At present, the insolvency and restructuring legislative framework for Singapore corporates is provided within the Companies Act. However, personal insolvency matters are dealt with in accordance with Bankruptcy Act.
The IRDA act passed in the parliament on 1st October 2018 and was planned to come into action in the year 2020. This new regulation is intended to work as omnibus legislation that consolidates the personal and corporate insolvency as well as restructuring laws of Singapore into one enactment. Many new provisions and procedures are also added to the list for ease of turnaround and restructuring advisory.
Generally, the liquidation of an insolvent company in the country can be affected by compulsory liquidation or voluntary liquidation initiated by creditors.
The creditors’ voluntary liquidation is generally initiated through company itself while passing a special resolution regarding voluntary liquidation. The company can nominate a person to work as a liquidator. In case of the nomination is rejected by the creditors, they can also choose a liquidator to proceed ahead with formalities. In order to convert creditors’ voluntary liquidation into compulsory liquidation, the application must be sectioned by the Singapore court. On the other side, for compulsory liquidation, the directors or members need to submit an application to the court to lead the winding-up procedure.
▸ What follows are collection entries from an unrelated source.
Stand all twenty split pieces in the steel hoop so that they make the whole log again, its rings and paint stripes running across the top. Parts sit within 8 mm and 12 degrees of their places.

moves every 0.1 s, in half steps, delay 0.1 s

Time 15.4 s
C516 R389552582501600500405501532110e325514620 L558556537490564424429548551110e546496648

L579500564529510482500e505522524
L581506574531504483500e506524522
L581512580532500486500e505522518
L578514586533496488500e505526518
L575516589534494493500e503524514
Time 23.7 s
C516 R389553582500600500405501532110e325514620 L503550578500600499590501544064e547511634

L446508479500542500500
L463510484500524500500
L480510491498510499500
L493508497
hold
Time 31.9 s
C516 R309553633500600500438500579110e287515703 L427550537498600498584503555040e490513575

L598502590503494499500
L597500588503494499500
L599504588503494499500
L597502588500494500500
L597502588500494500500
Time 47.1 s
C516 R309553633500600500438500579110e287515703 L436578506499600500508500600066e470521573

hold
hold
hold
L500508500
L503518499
In case of restructuring, the creditors or directors of the company can submit an application to Singapore High Court with a request to keep the company under judicial management. The scheme of arrangement can be proposed by the management of the company while responding to the formal insolvency proceedings with reference to the company. However, the shareholders, creditors, and liquidators of the company can submit an application in the Singapore High Court. The court may further order the summoning of creditors and members meeting to consider the scheme of arrangement.
Should you need financial advisory restructuring services?
One should go with the restructuring option only when there is a thorough repayment plan. However, experts always recommend hiring a financial advisory restructuring service provider in the country to proceed ahead with the formalities. The experienced service providers are well aware of the legal practices as per regional and international regulations. They can assist clients with desirable outcomes, even in the most complicated circumstances. The professionals can guide business owners regarding all aspects of rescue, restructuring, and insolvency in business. They can handle the legal formalities with adequate procedures to meet the expectations.
The companies and stakeholders in Singapore need to develop a clear understanding of restructuring and insolvency procedures. When they follow adequate strategies, it gets easier to optimize operations while saving more amount. Hiring a team of experts to handle such operations may give you complete peace of mind, especially when you are already involved in financial hardship. When company restructuring procedures are executed well, they can help you refocus on competitive advantages and growth perspectives. The turnaround and restructuring advisory and the legal experts can help you to complete the process easily.